Pourtant, il me faut bien parler de bonheur pour décrire la soirée du 21 juin au théâtre de La lucarne où le solstice d’été et la fête de la musique s’ajoutèrent à la dernière du « centième nom ».

Bordeaux vivait la chaleur et dans la moiteur de la ville il y avait quelque chose d’un roman d’Hemingway…  
La salle était pleine, les acteurs Ahmed Alimi et Lionel Hesches donnèrent tant d’eux-mêmes.

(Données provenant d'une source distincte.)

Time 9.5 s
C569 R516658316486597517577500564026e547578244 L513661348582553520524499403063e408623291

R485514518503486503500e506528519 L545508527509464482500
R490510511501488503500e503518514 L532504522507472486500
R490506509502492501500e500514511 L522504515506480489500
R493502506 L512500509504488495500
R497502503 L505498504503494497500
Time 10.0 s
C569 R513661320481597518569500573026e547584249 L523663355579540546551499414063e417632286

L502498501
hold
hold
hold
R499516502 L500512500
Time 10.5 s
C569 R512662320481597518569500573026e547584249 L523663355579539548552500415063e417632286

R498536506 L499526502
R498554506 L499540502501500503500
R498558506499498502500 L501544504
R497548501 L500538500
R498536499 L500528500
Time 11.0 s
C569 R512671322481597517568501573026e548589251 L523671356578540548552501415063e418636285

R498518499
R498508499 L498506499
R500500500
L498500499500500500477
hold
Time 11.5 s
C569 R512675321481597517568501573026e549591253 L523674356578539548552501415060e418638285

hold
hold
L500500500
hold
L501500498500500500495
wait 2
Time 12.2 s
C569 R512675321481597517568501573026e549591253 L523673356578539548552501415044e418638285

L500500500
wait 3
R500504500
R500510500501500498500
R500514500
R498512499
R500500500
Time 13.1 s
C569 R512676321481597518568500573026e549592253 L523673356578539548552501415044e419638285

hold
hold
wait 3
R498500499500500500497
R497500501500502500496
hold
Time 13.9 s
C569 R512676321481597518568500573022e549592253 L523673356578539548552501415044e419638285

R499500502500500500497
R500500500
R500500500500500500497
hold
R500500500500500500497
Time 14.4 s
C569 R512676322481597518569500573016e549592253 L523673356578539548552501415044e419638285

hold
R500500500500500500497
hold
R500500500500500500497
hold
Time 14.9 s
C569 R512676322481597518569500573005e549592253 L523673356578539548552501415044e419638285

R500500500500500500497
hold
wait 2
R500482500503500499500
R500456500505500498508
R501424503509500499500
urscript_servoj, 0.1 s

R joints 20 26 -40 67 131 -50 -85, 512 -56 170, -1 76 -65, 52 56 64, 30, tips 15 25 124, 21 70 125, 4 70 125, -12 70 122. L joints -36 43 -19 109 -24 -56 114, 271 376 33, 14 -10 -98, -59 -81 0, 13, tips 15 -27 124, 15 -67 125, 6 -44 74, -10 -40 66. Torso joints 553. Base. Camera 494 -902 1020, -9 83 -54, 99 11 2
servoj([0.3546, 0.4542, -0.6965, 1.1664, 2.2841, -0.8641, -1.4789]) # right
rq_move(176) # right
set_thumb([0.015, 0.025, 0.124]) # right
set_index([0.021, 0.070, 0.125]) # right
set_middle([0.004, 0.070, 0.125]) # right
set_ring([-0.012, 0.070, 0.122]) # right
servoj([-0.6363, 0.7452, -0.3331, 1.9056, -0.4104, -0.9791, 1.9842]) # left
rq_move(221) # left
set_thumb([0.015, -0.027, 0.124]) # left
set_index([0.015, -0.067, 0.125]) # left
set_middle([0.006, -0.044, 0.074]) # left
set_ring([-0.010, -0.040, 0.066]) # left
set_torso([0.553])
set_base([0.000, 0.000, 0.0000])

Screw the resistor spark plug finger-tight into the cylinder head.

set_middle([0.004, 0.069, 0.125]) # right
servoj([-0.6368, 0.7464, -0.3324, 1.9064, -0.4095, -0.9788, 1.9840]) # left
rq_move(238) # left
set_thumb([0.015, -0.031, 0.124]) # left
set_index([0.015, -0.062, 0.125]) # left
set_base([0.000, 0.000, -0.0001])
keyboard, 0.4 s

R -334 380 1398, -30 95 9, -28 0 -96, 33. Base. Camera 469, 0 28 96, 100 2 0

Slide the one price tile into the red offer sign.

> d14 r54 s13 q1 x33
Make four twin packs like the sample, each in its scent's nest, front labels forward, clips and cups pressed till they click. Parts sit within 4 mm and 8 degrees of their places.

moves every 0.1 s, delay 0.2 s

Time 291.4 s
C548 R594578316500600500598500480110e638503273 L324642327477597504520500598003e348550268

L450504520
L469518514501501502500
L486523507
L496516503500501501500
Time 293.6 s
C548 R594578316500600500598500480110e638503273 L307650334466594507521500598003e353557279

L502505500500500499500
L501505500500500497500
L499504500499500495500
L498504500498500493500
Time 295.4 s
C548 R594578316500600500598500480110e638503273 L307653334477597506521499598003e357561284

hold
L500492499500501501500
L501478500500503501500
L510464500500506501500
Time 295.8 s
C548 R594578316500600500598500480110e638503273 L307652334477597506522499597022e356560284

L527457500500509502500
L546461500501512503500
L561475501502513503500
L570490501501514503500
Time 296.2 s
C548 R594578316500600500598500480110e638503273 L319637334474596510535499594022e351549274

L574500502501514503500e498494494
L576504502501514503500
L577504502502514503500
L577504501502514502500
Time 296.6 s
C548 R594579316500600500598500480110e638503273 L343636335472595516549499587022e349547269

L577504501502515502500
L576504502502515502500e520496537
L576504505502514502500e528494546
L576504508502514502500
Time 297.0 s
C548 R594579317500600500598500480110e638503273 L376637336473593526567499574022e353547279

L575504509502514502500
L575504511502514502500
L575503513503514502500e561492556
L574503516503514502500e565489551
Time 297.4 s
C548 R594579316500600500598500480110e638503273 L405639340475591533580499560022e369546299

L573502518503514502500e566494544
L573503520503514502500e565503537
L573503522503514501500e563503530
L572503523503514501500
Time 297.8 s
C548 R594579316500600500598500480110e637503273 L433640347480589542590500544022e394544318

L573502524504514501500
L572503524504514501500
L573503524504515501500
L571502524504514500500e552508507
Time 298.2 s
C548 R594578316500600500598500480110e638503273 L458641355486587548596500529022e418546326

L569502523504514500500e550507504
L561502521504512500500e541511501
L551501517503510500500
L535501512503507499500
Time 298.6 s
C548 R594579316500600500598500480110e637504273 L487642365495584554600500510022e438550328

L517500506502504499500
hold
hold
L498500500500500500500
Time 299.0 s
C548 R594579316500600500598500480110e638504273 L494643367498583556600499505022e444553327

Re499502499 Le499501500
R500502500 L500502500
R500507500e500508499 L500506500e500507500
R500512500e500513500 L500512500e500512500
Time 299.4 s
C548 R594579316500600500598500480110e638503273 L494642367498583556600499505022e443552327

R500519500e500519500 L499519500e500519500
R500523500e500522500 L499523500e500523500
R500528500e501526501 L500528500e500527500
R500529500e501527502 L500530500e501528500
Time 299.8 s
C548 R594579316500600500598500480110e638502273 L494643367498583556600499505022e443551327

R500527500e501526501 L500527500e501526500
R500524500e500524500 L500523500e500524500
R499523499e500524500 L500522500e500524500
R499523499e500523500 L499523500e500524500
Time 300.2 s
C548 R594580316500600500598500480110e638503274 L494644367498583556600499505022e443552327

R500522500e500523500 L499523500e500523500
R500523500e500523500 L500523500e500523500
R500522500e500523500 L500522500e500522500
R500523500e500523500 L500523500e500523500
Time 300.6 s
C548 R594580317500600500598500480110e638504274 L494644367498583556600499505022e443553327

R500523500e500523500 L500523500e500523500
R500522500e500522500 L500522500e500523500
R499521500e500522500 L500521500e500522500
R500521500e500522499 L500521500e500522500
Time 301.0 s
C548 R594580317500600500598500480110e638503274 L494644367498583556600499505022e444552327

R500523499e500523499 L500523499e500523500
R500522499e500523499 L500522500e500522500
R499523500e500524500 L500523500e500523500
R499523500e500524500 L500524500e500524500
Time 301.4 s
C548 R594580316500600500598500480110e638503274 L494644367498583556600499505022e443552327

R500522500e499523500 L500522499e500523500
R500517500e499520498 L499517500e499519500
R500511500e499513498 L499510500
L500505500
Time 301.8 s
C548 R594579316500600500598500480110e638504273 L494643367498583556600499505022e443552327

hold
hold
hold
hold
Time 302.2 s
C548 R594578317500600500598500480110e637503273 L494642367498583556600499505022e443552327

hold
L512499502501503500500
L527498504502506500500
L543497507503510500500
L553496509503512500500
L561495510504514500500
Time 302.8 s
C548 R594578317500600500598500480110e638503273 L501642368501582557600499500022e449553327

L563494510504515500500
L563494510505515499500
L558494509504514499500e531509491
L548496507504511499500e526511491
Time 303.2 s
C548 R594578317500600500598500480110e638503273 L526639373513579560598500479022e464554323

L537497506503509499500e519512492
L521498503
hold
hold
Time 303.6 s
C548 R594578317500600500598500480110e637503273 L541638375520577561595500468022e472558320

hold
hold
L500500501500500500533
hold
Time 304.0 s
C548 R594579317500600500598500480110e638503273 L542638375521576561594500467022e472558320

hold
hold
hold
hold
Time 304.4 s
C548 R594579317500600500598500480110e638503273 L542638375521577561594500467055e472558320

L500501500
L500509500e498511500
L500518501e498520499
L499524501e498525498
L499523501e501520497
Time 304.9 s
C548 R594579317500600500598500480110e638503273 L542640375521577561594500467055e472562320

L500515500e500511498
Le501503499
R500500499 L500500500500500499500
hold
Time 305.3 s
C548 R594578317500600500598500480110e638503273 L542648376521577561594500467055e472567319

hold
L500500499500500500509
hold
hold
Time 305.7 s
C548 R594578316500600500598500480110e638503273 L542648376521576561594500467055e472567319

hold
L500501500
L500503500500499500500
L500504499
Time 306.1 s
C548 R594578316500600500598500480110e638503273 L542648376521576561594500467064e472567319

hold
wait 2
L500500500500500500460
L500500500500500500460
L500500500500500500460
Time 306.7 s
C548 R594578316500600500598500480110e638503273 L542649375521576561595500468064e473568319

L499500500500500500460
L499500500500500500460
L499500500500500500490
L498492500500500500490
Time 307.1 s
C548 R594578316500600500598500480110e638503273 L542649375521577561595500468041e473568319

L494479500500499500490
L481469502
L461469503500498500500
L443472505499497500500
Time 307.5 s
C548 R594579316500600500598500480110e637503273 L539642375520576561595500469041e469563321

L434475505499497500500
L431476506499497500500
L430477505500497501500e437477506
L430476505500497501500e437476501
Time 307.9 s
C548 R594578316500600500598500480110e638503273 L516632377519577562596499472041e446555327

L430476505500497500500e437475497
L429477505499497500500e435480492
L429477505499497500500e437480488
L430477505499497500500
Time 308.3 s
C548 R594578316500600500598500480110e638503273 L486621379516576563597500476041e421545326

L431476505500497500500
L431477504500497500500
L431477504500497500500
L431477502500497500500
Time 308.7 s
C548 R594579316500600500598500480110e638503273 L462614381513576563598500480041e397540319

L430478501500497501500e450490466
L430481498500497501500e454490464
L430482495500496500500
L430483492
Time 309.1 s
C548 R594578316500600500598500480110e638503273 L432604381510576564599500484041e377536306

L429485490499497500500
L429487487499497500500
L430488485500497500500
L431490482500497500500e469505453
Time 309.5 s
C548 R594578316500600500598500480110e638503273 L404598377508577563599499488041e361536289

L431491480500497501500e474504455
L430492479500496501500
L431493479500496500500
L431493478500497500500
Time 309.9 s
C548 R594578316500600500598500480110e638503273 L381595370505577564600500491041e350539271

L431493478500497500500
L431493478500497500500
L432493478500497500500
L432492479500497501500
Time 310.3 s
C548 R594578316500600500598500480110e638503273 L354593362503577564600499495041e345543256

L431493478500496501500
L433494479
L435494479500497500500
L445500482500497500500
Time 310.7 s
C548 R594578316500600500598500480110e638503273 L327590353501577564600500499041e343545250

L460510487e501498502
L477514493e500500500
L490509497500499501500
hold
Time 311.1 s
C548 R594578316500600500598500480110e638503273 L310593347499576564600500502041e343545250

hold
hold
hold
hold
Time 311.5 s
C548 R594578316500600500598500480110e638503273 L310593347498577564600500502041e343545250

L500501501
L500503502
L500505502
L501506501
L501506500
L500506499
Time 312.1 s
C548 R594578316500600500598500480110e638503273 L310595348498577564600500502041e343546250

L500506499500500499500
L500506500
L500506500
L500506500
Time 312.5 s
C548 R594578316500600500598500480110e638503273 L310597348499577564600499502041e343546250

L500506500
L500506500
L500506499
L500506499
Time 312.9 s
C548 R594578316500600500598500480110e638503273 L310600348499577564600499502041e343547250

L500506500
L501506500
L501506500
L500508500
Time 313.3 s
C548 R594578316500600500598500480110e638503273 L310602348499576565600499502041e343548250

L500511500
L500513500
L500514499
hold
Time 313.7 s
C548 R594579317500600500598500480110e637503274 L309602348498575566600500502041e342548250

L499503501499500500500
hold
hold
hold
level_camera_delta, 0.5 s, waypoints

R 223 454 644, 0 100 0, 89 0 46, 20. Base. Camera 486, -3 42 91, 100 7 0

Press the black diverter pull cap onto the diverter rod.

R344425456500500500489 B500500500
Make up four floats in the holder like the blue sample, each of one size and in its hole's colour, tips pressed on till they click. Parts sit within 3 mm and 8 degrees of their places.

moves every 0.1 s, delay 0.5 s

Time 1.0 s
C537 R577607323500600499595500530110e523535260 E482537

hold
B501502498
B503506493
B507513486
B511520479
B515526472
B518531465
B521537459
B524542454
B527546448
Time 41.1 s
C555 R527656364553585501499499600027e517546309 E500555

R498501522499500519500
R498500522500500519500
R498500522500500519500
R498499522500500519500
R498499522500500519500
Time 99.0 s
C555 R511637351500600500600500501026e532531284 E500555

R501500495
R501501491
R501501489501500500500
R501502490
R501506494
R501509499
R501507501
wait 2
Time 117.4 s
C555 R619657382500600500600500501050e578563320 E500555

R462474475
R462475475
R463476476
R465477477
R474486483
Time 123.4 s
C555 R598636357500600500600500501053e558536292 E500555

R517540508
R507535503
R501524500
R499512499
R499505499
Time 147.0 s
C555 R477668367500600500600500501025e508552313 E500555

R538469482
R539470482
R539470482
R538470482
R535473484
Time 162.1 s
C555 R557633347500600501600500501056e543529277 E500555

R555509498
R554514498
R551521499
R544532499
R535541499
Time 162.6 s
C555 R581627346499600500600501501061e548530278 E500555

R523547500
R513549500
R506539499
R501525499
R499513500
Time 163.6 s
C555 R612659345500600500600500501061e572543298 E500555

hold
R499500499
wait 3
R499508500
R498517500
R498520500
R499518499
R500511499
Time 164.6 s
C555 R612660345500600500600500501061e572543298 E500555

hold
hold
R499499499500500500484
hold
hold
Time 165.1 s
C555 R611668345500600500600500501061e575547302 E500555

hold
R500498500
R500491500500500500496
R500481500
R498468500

Jean-Pierre Terracaol le metteur en scène sut rendre festive la fin de ce spectacle pourtant tragique… Aussi, je n’ai pas les mots pour remercier toute l’équipe de ce « modeste et génial » théâtre pour reprendre la formule de Daniel Mermet à propos de son émission « Là-bas si j’y suis » sur France Inter.
Merci Jean-Pierre, j’espère que notre collaboration continuera à porter ses fruits.
Merci à toi Ahmed, avec qui j’ai partagé des confessions et de tendres et amicales inquiétudes.
Merci à toi Lionel, bientôt papa d’un Roméo dont la maman épanouie et heureuse est aussi belle que ton sourire.
Merci à toute l’équipe pour le souffle que vous avez installé dans ma poitrine.
Merci à Maryse, portraitiste de la poétique des fleurs qui s’est déplacée deux fois et pour qui j’éprouve une douce amitié, merci à Mel qui m’a permis de mettre un visage sur ses magnifiques apophyses.
La vie réserve bien des surprises et cette aventure théâtrale
restera, à tous les coups,  une de mes plus belles.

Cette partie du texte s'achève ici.